Deputy Headmistress has some thoughts.
Second custody trial set to begin
House passes food-safety measure
The vote was 283-142. From the New York Times account, which quotes four named supporters of the bill and no opponents, you’d barely get any sense of why the bill might be considered controversial. But the San Francisco Chronicle, L.A. Times, Des Moines Register and Omaha World Herald have all reported on what the first-named called the “uproar among small farmers”. McClatchy’s summary confusingly suggests that farms “in part” are not covered by the bill (those already regulated by USDA won’t be subject to the FDA), but it does establish clearly why the main impacts of the bill are likely to be felt gradually rather than immediately:
The bill orders federal agencies to prepare certain food safety regulations. But these highly detailed regulations will be years in the making.
Notably, the bill gives the Department of Health and Human Services three years to establish “science-based standards for the safe growing, harvesting, packing, sorting, transporting and holding of raw agricultural commodities.” These standards could cover everything from manure control and employee hygiene to water quality.
Federal officials must also prepare regulations establishing a tracing system to “identify each person who grows, produces, manufacturers, processes, packs, transports, holds or sells” dangerous food.
More: Greg Conko, CEI, Carter Wood, ShopFloor; on the outcry from organic producers, Reuters and Taylor Blanchard/Charlotte Examiner.
Standing for trees to sue
Critics of Obama science czar (and sometime Paul Ehrlich-ite) John Holdren are noting that way back in the 1970s he had favorable words for law professor Christopher Stone’s notion of extending to trees and other natural objects a right to sue, a concept endorsed by none other than Supreme Court Justice William O. Douglas. This prompts a poetic flight from one of Jonah Goldberg’s readers at National Review Online:
I think that I shall always rue
The day a tree got rights to sue.A tree whose hungry lawyer’s plea
Is filed on a contingency…
“Obscure Company Claims It Just Patented Podcasting”

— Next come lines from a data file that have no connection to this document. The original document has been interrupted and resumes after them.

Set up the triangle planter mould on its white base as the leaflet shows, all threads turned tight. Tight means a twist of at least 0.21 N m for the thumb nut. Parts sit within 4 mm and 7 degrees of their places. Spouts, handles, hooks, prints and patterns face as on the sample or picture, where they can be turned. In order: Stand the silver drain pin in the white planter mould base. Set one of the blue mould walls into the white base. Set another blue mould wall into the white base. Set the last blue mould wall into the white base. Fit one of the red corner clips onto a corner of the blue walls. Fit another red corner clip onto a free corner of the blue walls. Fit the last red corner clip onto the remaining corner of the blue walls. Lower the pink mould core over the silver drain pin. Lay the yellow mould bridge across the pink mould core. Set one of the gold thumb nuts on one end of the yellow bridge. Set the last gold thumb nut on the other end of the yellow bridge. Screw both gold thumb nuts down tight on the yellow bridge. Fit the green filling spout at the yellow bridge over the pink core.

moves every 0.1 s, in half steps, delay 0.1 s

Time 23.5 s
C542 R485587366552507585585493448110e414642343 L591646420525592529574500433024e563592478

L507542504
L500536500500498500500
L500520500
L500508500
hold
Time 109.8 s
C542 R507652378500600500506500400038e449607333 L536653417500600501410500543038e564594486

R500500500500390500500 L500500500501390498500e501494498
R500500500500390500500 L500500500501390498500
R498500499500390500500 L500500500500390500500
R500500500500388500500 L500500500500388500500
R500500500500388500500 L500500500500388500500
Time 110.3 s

More details from Chris Albrecht at NewTeeVee and Jesse Walker at Reason “Hit and Run”.
Landlord vs. twittering tenant, cont’d
Matthew Heller at OnPoint News has been digging further into that Chicago landlord-tenant fight that culminated in a cause celebre lawsuit over a posting on Twitter (earlier). More: Marc Randazza.
“Revenge of the ‘Shoe Bomber’”
“I am at war with America,” says convicted shoe bomber Richard Reid, whose inmate litigation has been enjoying more success than one might expect. Reid has argued that his freedom of religion requires prison officials to permit him access to “group prayers” with co-believers; other jihadists are also housed at the federal prison in Florence, Colorado. Now federal prison authorities are considering moving him to a different facility [Debra Burlingame, Wall Street Journal]
$1.6 billion tax break for plaintiff’s lawyers
According to the U.S. Chamber-backed Legal NewsLine, the litigation lobby is quietly preparing to push through a $1.6 billion (with a “b”) tax break that would let contingent-fee lawyers deduct expenses as made, rather than in the year of settling a suit. American Association for Justice lobbyist Linda Lipsen says Sens. Harry Reid and Max Baucus and Reps. Nancy Pelosi and Charles Rangel are among those on board, as well as “some Republicans”, but “the problem is there is not a tax vehicle yet,” — “You cannot have a stand alone bill to help lawyers … so we have to tuck it into something.” [cross-posted, and slightly adapted, from Point of Law; updates and additional links there]
Law firm’s typo
Will it cost its real estate client tens of millions? [NY Times via Above the Law] More: NY Post and Above the Law again.
“The unique hell that is Massachusetts alimony law”
The Bay State’s law is seriously hostile to breadwinners, but also exceedingly vague, giving ex-spouses reason to contest and appeal every issue. Reform in the state legislature is perennially getting derailed by lack of lawyer support:
Guy Ferro, the Connecticut family law attorney, says they won’t [work against their own financial interest]. Indeed, when a committee of the American Academy of Matrimonial Lawyers tried to draft alimony guidelines, other attorneys successfully pushed to spike that initiative. Ferro says the thinking was: “If a person can go to guidelines and plug in a number to show what they have to pay in alimony and for how long, what do they need lawyers for?”